Auf dem Fußmarsch in die Halle seien dann dreckige Schuhe und Kleider oder auch Stürze programmiert. Bereits vor zwei Jahren habe die Stadt öffentlich versprochen, etwas zu unternehmen, erinnert Scheuing und fügt an: „Wann und wie hält der Rat sein Wort?“

Hat er längst, versichert Verwaltungssprecher Detlef Johannson. Die Göttinger Sport und Freizeit GmbH und der städtische Bauhof hätten vor zwei Jahren – wie angekündigt – die Löcher und Unebenheiten beseitigt und dabei „gute Arbeit geleistet“. Aber „angesichts der Dauernutzung und Beanspruchung der Fläche hält das offenbar nicht so lange vor wie erhofft“.
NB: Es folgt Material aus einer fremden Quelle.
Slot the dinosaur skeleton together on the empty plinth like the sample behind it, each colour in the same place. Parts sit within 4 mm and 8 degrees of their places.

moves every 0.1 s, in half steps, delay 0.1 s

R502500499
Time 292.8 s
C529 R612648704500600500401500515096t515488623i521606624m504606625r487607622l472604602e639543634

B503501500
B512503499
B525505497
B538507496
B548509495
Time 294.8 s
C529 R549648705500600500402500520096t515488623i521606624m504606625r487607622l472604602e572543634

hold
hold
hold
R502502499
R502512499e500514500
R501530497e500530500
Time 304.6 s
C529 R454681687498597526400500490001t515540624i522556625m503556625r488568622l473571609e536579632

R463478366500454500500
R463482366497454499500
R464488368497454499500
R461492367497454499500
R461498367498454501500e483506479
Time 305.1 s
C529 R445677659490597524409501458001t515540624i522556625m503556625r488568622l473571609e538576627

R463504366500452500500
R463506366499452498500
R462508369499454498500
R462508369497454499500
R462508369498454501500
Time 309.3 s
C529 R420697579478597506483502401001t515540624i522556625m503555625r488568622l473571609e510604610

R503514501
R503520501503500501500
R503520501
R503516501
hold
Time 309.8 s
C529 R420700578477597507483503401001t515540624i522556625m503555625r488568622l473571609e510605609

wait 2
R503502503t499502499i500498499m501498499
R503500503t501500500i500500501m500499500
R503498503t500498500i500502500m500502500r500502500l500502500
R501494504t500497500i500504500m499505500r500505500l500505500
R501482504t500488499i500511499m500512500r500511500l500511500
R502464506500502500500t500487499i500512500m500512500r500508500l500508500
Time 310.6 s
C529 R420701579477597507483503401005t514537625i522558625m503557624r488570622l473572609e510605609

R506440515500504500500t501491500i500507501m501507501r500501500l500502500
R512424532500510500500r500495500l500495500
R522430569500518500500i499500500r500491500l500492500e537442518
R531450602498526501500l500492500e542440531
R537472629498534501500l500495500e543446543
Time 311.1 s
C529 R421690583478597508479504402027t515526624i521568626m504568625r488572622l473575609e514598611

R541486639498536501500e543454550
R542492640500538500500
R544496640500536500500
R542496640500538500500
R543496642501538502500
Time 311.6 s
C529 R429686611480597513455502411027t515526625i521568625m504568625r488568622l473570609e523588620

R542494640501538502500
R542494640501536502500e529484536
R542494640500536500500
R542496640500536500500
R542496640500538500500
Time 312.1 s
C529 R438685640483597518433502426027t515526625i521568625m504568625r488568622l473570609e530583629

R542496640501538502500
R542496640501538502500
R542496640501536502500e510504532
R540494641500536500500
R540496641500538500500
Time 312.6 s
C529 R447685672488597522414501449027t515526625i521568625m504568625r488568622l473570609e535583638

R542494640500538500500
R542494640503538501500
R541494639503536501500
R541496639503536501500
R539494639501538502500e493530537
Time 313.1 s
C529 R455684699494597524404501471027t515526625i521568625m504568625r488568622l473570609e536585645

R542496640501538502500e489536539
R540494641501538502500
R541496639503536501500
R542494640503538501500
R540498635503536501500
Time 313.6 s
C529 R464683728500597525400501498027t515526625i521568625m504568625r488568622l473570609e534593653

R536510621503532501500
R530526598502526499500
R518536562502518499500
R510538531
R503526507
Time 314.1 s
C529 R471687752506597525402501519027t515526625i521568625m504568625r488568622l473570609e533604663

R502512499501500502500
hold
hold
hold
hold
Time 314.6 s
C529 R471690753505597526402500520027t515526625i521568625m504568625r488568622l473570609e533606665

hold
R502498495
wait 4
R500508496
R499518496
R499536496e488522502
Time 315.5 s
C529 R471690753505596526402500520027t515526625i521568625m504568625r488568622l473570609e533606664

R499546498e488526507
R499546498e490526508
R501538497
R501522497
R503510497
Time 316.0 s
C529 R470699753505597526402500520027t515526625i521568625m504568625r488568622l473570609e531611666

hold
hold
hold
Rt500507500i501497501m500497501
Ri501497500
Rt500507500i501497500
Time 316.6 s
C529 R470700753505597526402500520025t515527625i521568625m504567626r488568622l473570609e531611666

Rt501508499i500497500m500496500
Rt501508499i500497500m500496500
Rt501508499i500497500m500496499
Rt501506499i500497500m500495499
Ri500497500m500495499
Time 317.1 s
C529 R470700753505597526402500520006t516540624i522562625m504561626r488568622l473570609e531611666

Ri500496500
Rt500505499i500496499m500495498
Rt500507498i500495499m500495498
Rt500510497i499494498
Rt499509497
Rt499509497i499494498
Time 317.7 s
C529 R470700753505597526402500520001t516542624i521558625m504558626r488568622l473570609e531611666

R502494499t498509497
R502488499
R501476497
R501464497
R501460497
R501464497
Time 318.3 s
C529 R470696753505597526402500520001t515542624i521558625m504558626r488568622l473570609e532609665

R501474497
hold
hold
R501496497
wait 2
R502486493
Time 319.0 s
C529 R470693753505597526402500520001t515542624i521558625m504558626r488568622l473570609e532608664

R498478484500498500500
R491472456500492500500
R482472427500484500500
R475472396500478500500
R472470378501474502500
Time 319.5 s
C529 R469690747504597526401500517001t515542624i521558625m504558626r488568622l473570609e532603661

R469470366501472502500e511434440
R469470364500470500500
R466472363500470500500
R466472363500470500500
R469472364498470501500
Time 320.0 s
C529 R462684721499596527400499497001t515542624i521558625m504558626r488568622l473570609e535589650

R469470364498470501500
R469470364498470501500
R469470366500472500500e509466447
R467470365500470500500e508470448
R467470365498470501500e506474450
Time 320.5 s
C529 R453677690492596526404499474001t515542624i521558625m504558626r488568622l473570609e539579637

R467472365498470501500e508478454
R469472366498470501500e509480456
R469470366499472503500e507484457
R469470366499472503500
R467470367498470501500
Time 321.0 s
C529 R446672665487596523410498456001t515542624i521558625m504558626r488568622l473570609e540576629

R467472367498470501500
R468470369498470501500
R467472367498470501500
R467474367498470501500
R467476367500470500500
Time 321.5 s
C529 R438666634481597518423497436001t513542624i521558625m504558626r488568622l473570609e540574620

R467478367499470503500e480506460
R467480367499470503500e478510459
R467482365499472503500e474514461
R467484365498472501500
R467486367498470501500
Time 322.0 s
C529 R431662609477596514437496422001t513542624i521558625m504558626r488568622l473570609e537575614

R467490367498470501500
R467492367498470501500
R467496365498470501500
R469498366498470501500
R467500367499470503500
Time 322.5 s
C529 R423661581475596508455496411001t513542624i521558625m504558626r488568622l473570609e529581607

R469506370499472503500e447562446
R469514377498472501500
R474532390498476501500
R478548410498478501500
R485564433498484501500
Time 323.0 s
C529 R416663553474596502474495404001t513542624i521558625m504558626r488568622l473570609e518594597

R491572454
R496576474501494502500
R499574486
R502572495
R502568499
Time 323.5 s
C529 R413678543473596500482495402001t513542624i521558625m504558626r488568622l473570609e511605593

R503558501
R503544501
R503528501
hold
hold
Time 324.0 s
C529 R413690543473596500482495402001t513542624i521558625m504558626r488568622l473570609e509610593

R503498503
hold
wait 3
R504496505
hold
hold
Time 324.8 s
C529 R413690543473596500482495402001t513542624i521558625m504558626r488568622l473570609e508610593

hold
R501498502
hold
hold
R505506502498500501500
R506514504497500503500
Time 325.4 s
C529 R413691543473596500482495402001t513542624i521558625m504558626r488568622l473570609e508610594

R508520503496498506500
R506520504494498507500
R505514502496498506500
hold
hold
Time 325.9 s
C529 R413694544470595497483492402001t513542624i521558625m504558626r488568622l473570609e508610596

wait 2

Die Fläche wird zum Schützenfest auch als Rummelplatz genutzt, gelegentlich machen dort Zirkusse mit schweren Wagen Station oder ein großes Veranstaltungszelt belegt die Schotterfläche mit festen Wegen.
Dass wieder etwas passieren müsse, sei bekannt, so Johannson.

Der Baubetriebshof habe bereits den Auftrag, den Platz erneut auszubessern. Unabhängig davon solle aber auch geprüft werden, ob und wie der Platz grundlegend saniert werden könne – „und was das kosten wird“.